This provides an interface for arch code to find out how many
nanoseconds are going to be added on to xtime by the next call to
do_timer. The value returned is a fixed-point number in 52.12 format
in nanoseconds. The reason for this format is that it gives the
full precision that the timekeeping code is using internally.
The motivation for this is to fix a problem that has arisen on 32-bit
powerpc in that the value returned by do_gettimeofday drifts apart
from xtime if NTP is being used. PowerPC is now using a lockless
do_gettimeofday based on reading the timebase register and performing
some simple arithmetic. (This method of getting the time is also
exported to userspace via the VDSO.) However, the factor and offset
it uses were calculated based on the nominal tick length and weren't
being adjusted when NTP varied the tick length.

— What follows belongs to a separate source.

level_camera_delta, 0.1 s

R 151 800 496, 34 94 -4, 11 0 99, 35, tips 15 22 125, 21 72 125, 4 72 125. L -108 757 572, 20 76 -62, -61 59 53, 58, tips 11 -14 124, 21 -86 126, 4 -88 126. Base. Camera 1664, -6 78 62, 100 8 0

Note that 64-bit powerpc has had the lockless do_gettimeofday for a
long time now. It also had an extremely hairy routine that got called
from the 32-bit compat routine for adjtimex, which adjusted the
factor and offset according to what it thought the timekeeping code
was going to do. Not only was this only called if a 32-bit task did
adjtimex (i.e. not if a 64-bit task did adjtimex), it was also
duplicating computations from kernel/timer.c and it wasn't clear that
it was (still) correct.
The simple solution is to ask the timekeeping code how long the
current jiffy will be on each timer interrupt, after calling
do_timer. If this jiffy will be a different length from the last one,
we then need to compute new values for the factor and offset used in
the lockless do_gettimeofday. In this way we can keep xtime and
do_gettimeofday in sync, even when NTP is varying the tick length.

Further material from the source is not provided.